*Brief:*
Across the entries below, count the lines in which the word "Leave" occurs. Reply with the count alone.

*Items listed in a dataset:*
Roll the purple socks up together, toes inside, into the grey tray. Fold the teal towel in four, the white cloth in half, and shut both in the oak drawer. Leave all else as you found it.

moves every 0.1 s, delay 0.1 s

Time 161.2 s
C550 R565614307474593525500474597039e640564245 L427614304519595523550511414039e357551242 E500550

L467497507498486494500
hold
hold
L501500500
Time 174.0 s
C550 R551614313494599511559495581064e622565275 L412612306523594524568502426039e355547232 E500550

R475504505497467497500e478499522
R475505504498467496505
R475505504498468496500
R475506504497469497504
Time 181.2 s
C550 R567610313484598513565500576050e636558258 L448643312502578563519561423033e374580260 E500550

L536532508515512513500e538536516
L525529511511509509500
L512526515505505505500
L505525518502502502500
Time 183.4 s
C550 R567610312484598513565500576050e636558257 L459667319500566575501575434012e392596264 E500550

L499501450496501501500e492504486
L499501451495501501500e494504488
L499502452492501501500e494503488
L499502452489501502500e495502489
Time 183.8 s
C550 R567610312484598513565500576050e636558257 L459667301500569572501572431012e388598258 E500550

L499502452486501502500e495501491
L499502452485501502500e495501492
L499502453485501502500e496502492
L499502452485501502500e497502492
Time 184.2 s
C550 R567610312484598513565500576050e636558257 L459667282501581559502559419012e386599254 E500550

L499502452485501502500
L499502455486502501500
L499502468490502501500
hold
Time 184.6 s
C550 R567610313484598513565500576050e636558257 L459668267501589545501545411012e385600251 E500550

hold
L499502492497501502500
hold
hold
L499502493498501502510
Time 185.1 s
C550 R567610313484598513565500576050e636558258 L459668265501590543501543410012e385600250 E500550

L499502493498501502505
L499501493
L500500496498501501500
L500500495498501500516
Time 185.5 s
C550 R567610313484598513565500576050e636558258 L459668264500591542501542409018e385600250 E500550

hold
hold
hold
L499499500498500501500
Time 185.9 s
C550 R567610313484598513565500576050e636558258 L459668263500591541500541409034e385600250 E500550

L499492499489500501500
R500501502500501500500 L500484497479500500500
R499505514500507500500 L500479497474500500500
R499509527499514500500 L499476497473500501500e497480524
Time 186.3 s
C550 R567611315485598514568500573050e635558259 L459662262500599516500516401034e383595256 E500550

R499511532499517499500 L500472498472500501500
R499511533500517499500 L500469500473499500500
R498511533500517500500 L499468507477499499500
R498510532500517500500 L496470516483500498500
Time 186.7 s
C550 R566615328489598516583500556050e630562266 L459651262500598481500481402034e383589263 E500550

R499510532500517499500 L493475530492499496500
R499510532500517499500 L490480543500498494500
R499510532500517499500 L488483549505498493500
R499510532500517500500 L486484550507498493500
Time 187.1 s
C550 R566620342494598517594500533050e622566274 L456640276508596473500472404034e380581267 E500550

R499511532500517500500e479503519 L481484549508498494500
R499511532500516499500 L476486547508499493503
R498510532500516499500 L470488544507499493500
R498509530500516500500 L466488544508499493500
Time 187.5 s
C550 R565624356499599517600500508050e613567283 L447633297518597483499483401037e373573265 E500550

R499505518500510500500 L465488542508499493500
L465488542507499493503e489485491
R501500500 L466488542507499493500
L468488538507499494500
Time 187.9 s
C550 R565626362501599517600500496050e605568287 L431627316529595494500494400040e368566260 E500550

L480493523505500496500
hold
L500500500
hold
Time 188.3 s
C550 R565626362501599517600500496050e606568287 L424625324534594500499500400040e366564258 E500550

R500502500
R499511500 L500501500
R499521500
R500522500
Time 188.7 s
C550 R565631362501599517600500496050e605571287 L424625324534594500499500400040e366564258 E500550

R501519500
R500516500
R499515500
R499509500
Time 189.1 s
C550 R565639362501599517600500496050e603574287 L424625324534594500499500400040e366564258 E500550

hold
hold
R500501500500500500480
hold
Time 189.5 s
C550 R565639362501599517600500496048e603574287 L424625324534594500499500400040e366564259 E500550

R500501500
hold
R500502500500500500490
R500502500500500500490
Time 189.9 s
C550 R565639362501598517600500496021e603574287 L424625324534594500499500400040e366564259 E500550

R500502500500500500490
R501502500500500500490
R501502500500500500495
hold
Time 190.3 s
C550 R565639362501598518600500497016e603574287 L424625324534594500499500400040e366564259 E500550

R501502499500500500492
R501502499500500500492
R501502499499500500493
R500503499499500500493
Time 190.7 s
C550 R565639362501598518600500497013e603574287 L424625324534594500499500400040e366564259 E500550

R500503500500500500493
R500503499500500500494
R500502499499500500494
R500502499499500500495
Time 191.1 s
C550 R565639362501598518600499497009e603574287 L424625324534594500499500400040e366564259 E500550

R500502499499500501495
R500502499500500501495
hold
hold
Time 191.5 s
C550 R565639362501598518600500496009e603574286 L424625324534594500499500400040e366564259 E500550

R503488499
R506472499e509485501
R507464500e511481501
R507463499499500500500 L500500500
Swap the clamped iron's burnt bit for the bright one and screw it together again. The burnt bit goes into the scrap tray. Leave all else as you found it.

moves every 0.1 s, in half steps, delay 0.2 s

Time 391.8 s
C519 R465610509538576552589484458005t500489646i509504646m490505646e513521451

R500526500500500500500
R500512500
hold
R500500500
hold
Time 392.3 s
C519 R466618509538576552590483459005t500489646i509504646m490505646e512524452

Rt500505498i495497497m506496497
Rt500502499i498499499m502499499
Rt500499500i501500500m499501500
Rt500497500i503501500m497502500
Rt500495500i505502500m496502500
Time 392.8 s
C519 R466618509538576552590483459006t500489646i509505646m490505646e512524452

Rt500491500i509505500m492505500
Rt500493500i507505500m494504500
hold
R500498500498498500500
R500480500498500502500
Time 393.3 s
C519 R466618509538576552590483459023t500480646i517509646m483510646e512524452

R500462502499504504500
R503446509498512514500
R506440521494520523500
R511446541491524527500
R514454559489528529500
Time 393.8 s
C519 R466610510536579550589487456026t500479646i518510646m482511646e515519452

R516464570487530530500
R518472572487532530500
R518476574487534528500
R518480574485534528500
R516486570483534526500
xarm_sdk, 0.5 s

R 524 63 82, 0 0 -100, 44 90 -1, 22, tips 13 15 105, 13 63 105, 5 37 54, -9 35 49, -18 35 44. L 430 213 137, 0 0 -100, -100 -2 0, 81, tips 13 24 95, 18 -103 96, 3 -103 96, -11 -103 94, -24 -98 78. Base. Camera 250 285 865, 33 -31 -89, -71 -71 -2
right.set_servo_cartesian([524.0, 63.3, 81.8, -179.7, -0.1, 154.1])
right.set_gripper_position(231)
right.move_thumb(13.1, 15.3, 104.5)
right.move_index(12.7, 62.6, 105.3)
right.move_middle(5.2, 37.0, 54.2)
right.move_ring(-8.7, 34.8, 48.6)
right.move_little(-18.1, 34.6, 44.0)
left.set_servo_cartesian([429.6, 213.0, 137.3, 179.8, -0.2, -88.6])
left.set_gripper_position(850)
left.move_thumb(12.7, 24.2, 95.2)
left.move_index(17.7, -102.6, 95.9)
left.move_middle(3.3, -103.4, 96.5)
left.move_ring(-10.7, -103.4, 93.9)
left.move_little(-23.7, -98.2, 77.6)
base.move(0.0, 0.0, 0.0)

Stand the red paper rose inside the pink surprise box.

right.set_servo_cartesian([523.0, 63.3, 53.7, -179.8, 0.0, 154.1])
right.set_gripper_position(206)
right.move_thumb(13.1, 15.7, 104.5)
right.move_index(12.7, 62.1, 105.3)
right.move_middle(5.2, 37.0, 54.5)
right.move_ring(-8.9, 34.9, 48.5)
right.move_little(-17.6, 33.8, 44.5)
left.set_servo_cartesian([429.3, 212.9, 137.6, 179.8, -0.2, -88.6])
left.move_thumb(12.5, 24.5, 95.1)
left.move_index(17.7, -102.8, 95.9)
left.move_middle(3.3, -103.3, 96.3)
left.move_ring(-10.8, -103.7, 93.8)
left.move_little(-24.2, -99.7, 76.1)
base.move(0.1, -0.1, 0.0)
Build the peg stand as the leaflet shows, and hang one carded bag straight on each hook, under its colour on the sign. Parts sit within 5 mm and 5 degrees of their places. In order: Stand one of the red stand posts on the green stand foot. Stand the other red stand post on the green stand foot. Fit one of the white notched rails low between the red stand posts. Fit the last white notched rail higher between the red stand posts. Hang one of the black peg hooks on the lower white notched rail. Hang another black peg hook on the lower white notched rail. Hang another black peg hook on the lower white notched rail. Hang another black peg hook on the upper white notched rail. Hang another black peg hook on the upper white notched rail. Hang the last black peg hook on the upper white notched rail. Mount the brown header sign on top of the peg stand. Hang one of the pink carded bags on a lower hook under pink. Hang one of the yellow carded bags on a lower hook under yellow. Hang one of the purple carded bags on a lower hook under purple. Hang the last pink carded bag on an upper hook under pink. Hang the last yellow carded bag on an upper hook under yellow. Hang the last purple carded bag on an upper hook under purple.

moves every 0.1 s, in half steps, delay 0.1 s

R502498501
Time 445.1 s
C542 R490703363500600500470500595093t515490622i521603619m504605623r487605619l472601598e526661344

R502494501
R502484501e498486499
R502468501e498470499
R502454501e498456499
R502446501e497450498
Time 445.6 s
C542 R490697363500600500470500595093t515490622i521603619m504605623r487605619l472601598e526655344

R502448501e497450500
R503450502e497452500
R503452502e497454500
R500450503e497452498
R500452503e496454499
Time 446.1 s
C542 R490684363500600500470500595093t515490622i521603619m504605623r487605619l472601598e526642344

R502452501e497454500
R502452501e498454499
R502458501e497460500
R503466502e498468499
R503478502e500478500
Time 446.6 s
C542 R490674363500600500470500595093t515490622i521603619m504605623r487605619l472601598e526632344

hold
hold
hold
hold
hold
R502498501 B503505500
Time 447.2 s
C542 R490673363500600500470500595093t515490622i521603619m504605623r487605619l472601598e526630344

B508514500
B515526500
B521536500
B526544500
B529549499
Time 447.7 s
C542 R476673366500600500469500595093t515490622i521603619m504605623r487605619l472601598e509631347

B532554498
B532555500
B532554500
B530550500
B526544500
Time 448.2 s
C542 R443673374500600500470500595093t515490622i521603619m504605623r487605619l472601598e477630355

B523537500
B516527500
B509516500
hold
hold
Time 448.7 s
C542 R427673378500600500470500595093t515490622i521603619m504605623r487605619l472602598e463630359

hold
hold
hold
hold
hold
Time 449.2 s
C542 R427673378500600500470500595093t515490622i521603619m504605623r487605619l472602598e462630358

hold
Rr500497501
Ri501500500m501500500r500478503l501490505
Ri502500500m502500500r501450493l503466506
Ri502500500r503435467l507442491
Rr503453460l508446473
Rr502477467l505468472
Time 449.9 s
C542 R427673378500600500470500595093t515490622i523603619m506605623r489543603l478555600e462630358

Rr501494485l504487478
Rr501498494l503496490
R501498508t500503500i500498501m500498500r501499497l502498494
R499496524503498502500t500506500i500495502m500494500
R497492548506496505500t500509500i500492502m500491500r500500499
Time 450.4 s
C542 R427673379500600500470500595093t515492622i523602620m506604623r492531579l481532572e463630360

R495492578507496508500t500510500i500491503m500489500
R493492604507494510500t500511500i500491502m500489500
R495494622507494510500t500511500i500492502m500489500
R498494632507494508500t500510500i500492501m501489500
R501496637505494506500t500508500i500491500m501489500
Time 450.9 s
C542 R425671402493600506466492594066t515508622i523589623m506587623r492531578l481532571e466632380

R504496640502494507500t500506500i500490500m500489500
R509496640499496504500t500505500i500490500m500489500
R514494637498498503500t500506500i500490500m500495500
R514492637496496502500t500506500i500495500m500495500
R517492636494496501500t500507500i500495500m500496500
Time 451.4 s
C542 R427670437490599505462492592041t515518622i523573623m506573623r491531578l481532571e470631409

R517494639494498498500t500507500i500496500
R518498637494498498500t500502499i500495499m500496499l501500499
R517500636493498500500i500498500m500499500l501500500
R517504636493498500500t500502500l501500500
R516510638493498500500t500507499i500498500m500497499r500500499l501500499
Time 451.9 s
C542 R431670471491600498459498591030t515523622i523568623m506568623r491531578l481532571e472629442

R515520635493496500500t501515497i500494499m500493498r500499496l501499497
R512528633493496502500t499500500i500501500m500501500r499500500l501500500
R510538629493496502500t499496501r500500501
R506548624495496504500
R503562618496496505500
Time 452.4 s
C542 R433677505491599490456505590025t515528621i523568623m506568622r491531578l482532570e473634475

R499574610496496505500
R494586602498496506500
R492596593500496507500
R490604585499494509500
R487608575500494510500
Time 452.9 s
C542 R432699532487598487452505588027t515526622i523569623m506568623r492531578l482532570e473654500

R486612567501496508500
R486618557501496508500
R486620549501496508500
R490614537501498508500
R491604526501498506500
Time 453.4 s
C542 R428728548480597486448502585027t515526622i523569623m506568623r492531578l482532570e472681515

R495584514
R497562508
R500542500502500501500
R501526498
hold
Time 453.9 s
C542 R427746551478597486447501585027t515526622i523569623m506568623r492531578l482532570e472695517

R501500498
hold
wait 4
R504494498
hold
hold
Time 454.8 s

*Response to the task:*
2